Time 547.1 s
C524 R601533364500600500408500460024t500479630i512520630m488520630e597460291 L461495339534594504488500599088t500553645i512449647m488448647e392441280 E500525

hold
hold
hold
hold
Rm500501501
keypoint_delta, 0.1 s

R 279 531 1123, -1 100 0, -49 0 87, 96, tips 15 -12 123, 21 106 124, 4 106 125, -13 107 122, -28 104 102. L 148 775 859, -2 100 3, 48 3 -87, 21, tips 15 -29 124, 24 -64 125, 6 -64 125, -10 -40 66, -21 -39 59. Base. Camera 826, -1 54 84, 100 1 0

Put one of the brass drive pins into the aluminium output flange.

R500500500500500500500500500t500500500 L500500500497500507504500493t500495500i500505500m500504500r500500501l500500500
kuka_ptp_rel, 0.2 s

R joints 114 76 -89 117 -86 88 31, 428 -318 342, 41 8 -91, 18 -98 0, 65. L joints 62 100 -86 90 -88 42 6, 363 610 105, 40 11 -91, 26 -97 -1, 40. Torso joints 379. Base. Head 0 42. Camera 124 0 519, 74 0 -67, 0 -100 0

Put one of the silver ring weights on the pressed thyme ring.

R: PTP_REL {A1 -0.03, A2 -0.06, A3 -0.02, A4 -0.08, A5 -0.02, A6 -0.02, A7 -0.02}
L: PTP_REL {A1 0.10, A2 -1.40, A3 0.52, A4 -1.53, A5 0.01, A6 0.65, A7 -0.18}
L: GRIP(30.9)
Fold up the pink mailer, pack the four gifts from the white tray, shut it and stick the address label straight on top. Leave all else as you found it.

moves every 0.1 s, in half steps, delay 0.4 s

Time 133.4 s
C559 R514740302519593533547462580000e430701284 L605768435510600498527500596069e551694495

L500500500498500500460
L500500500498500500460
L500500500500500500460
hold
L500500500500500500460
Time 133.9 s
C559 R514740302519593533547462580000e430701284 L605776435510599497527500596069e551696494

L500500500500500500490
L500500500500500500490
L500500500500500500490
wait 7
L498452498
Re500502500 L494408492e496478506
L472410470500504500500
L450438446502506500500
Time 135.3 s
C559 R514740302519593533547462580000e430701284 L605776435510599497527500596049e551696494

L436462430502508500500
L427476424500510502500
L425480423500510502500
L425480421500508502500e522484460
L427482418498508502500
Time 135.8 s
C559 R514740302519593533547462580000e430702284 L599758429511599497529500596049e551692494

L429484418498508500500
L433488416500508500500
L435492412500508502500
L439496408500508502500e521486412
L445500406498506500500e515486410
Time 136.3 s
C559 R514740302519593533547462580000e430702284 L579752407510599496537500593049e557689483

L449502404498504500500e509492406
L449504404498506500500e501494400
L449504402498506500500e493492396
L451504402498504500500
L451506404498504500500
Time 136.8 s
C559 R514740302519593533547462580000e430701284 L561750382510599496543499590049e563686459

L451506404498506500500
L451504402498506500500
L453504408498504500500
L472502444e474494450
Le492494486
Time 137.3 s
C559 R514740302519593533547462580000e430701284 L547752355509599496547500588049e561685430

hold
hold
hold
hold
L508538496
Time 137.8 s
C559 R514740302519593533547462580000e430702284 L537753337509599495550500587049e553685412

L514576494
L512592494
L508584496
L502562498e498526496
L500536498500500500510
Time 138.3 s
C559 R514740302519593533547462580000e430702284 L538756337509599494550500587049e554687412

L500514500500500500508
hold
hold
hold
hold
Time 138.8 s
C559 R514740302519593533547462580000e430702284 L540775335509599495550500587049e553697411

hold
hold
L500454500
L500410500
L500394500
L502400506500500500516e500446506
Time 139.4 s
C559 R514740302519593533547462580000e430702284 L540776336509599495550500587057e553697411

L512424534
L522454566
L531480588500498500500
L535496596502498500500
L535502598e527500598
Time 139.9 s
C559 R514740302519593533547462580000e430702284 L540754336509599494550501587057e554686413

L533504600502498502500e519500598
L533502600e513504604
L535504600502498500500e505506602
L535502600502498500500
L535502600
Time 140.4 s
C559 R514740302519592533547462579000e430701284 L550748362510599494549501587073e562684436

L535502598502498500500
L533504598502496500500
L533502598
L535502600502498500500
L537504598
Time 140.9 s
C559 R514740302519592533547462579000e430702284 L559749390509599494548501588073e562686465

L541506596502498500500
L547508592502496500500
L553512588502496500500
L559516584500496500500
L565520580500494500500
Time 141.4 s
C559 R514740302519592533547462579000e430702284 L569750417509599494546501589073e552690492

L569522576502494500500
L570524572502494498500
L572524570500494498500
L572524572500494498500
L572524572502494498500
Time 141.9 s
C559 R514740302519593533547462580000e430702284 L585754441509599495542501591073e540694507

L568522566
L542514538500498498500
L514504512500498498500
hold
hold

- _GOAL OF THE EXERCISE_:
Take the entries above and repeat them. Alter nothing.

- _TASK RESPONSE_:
Time 547.1 s
C524 R601533364500600500408500460024t500479630i512520630m488520630e597460291 L461495339534594504488500599088t500553645i512449647m488448647e392441280 E500525

hold
hold
hold
hold
Rm500501501
keypoint_delta, 0.1 s

R 279 531 1123, -1 100 0, -49 0 87, 96, tips 15 -12 123, 21 106 124, 4 106 125, -13 107 122, -28 104 102. L 148 775 859, -2 100 3, 48 3 -87, 21, tips 15 -29 124, 24 -64 125, 6 -64 125, -10 -40 66, -21 -39 59. Base. Camera 826, -1 54 84, 100 1 0

Put one of the brass drive pins into the aluminium output flange.

R500500500500500500500500500t500500500 L500500500497500507504500493t500495500i500505500m500504500r500500501l500500500
kuka_ptp_rel, 0.2 s

R joints 114 76 -89 117 -86 88 31, 428 -318 342, 41 8 -91, 18 -98 0, 65. L joints 62 100 -86 90 -88 42 6, 363 610 105, 40 11 -91, 26 -97 -1, 40. Torso joints 379. Base. Head 0 42. Camera 124 0 519, 74 0 -67, 0 -100 0

Put one of the silver ring weights on the pressed thyme ring.

R: PTP_REL {A1 -0.03, A2 -0.06, A3 -0.02, A4 -0.08, A5 -0.02, A6 -0.02, A7 -0.02}
L: PTP_REL {A1 0.10, A2 -1.40, A3 0.52, A4 -1.53, A5 0.01, A6 0.65, A7 -0.18}
L: GRIP(30.9)
Fold up the pink mailer, pack the four gifts from the white tray, shut it and stick the address label straight on top. Leave all else as you found it.

moves every 0.1 s, in half steps, delay 0.4 s

Time 133.4 s
C559 R514740302519593533547462580000e430701284 L605768435510600498527500596069e551694495

L500500500498500500460
L500500500498500500460
L500500500500500500460
hold
L500500500500500500460
Time 133.9 s
C559 R514740302519593533547462580000e430701284 L605776435510599497527500596069e551696494

L500500500500500500490
L500500500500500500490
L500500500500500500490
wait 7
L498452498
Re500502500 L494408492e496478506
L472410470500504500500
L450438446502506500500
Time 135.3 s
C559 R514740302519593533547462580000e430701284 L605776435510599497527500596049e551696494

L436462430502508500500
L427476424500510502500
L425480423500510502500
L425480421500508502500e522484460
L427482418498508502500
Time 135.8 s
C559 R514740302519593533547462580000e430702284 L599758429511599497529500596049e551692494

L429484418498508500500
L433488416500508500500
L435492412500508502500
L439496408500508502500e521486412
L445500406498506500500e515486410
Time 136.3 s
C559 R514740302519593533547462580000e430702284 L579752407510599496537500593049e557689483

L449502404498504500500e509492406
L449504404498506500500e501494400
L449504402498506500500e493492396
L451504402498504500500
L451506404498504500500
Time 136.8 s
C559 R514740302519593533547462580000e430701284 L561750382510599496543499590049e563686459

L451506404498506500500
L451504402498506500500
L453504408498504500500
L472502444e474494450
Le492494486
Time 137.3 s
C559 R514740302519593533547462580000e430701284 L547752355509599496547500588049e561685430

hold
hold
hold
hold
L508538496
Time 137.8 s
C559 R514740302519593533547462580000e430702284 L537753337509599495550500587049e553685412

L514576494
L512592494
L508584496
L502562498e498526496
L500536498500500500510
Time 138.3 s
C559 R514740302519593533547462580000e430702284 L538756337509599494550500587049e554687412

L500514500500500500508
hold
hold
hold
hold
Time 138.8 s
C559 R514740302519593533547462580000e430702284 L540775335509599495550500587049e553697411

hold
hold
L500454500
L500410500
L500394500
L502400506500500500516e500446506
Time 139.4 s
C559 R514740302519593533547462580000e430702284 L540776336509599495550500587057e553697411

L512424534
L522454566
L531480588500498500500
L535496596502498500500
L535502598e527500598
Time 139.9 s
C559 R514740302519593533547462580000e430702284 L540754336509599494550501587057e554686413

L533504600502498502500e519500598
L533502600e513504604
L535504600502498500500e505506602
L535502600502498500500
L535502600
Time 140.4 s
C559 R514740302519592533547462579000e430701284 L550748362510599494549501587073e562684436

L535502598502498500500
L533504598502496500500
L533502598
L535502600502498500500
L537504598
Time 140.9 s
C559 R514740302519592533547462579000e430702284 L559749390509599494548501588073e562686465

L541506596502498500500
L547508592502496500500
L553512588502496500500
L559516584500496500500
L565520580500494500500
Time 141.4 s
C559 R514740302519592533547462579000e430702284 L569750417509599494546501589073e552690492

L569522576502494500500
L570524572502494498500
L572524570500494498500
L572524572500494498500
L572524572502494498500
Time 141.9 s
C559 R514740302519593533547462580000e430702284 L585754441509599495542501591073e540694507

L568522566
L542514538500498498500
L514504512500498498500
hold
hold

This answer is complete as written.